Wycoff v. Quick Way Homes, Inc.

441 P.2d 886, 201 Kan. 442, 1968 Kan. LEXIS 386
CourtSupreme Court of Kansas
DecidedJune 8, 1968
Docket45,042
StatusPublished
Cited by10 cases

This text of 441 P.2d 886 (Wycoff v. Quick Way Homes, Inc.) is published on Counsel Stack Legal Research, covering Supreme Court of Kansas primary law. Counsel Stack provides free access to over 12 million legal documents including statutes, case law, regulations, and constitutions.

Bluebook
Wycoff v. Quick Way Homes, Inc., 441 P.2d 886, 201 Kan. 442, 1968 Kan. LEXIS 386 (kan 1968).

Opinion

The opinion of the court was delivered by

Fatzer, J.:

This was an action to recover damages for the breach of a written contract entered into between the plaintiffs and the defendant on August 14, 1964, whereby the defendant agreed to sell water to the plaintiffs. The district court sustained the defendant’s motion for summary judgment and the plaintiffs have appealed.

For convenience, the parties will be referred to as they appeared in the court below.

The plaintiffs are the owners of real properties lying immediately north of Sunflower Village, a subdivision in Johnson County. The defendant, Quick Way Homes, Inc., incorporated in the state of Oklahoma, is the proprietor of Sunflower Village and has a contract with the United States Government to purchase water from the government’s ordinance works which is located directly south of Sunflower Village. The contract provides that the water purchased *443 from the government shall be used by the defendant and “shall not be purchased for resale.” There are approximately 1650 people residing in Sunflower Village to- whom the defendant supplied water.

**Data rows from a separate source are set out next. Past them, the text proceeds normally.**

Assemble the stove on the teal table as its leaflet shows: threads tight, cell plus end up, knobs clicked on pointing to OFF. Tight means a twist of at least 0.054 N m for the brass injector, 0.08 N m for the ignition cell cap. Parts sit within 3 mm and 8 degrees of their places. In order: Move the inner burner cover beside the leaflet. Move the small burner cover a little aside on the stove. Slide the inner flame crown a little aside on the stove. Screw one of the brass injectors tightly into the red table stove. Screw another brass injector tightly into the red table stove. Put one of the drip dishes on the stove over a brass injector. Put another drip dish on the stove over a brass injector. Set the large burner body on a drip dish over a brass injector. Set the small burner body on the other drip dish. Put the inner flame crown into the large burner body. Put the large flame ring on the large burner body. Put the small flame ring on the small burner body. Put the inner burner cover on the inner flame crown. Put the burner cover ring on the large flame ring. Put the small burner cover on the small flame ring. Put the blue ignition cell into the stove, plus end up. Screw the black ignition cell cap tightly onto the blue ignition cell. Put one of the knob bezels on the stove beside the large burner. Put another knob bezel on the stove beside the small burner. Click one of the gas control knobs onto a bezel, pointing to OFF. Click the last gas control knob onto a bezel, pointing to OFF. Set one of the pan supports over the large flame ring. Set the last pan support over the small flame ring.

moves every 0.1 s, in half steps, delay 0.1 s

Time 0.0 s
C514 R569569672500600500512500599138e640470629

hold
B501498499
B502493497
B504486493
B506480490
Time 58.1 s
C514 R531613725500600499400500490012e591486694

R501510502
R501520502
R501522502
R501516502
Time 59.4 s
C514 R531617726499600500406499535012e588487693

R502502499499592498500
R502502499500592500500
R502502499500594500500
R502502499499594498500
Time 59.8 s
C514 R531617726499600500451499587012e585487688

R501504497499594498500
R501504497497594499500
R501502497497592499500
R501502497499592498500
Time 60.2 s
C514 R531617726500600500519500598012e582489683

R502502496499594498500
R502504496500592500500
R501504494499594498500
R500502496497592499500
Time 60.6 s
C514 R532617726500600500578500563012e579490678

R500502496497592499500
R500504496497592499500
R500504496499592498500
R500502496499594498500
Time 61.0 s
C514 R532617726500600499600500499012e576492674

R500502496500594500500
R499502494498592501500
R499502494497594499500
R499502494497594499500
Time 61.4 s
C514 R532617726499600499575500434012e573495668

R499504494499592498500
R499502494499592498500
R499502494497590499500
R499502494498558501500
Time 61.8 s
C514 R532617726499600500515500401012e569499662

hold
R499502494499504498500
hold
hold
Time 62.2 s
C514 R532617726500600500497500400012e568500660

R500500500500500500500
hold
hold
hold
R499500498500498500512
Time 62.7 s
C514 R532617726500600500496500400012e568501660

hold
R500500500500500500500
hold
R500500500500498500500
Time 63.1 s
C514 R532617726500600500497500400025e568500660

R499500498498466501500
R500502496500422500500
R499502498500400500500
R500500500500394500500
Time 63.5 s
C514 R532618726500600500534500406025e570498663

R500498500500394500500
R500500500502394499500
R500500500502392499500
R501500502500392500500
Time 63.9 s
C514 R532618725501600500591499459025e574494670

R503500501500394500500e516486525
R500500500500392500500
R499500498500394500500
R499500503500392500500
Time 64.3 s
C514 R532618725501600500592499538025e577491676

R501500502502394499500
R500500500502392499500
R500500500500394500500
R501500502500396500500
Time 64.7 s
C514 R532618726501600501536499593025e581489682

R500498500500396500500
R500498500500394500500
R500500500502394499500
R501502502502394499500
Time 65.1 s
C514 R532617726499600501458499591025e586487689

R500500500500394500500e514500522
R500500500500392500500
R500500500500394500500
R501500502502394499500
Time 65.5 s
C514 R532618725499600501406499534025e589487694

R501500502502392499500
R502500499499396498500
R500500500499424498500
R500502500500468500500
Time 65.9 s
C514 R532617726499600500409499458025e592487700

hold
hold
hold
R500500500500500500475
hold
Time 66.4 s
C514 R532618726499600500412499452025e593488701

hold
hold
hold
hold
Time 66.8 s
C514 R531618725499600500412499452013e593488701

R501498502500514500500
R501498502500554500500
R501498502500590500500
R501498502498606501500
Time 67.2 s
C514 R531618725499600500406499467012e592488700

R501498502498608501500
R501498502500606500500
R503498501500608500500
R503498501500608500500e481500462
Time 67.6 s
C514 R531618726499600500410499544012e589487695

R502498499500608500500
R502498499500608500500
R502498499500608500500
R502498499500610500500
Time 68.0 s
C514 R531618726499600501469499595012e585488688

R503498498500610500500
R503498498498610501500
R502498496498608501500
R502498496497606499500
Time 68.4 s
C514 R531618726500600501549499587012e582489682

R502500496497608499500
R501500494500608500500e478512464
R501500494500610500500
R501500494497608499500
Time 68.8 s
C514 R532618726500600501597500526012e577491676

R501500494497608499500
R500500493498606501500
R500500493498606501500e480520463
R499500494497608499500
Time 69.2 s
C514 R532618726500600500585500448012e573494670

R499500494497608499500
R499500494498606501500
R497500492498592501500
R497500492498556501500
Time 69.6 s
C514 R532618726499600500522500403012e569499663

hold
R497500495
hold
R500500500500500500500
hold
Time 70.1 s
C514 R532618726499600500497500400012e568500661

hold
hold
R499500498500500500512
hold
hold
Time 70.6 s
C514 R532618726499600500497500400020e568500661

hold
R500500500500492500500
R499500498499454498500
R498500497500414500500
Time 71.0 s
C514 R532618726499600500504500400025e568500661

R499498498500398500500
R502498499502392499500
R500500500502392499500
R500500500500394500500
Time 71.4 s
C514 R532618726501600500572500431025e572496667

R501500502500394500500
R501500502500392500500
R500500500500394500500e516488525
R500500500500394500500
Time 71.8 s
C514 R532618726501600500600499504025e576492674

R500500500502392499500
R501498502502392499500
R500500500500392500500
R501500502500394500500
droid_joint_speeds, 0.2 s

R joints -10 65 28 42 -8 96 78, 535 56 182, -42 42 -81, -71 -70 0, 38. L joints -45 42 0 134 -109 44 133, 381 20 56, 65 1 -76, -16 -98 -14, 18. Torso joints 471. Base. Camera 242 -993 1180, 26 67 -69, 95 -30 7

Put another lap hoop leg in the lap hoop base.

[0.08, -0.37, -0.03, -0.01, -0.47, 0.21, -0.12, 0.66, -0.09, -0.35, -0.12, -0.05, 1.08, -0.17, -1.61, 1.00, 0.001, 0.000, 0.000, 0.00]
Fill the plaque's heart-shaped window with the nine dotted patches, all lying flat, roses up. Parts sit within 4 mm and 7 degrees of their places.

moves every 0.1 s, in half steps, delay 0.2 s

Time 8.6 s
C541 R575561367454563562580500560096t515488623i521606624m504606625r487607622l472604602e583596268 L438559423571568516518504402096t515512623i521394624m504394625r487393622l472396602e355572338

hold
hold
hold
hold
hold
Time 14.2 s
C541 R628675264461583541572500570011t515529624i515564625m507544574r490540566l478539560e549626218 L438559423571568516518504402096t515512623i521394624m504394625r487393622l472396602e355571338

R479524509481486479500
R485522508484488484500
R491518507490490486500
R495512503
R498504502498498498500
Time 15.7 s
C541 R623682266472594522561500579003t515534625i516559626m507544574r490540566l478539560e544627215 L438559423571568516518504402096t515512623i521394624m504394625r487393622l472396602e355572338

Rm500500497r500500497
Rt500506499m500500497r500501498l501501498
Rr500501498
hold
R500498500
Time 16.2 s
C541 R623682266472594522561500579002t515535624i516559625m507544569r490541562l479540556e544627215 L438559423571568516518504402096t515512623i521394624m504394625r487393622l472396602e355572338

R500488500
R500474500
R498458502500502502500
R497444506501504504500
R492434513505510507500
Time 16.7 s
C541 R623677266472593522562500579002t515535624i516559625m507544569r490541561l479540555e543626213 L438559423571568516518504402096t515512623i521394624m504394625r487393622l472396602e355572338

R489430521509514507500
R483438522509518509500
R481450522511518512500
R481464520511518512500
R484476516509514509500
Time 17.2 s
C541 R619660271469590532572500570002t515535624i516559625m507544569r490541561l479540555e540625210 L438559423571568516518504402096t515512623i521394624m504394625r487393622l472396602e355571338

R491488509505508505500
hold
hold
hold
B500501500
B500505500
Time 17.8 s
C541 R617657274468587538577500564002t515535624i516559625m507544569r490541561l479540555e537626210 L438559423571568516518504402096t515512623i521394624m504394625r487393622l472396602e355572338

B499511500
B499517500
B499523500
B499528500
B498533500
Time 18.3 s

On August 14, 1964, the plaintiffs, collectively, entered into the contract with the defendant, which provided that it would furnish to the plaintiffs for then- individual usage, and for the usage of their heirs and assigns, a supply of water. It appears that it was the contemplation of the defendant that the source of such water furnished to the plaintiffs was to be purchased by the defendant from the federal government, that is, the defendant would continue to purchase water from the government and would resell a portion thereof to the plaintiffs. The plaintiffs were not advised by the defendant of the restrictive nature of its contract with the government not to “resell” water.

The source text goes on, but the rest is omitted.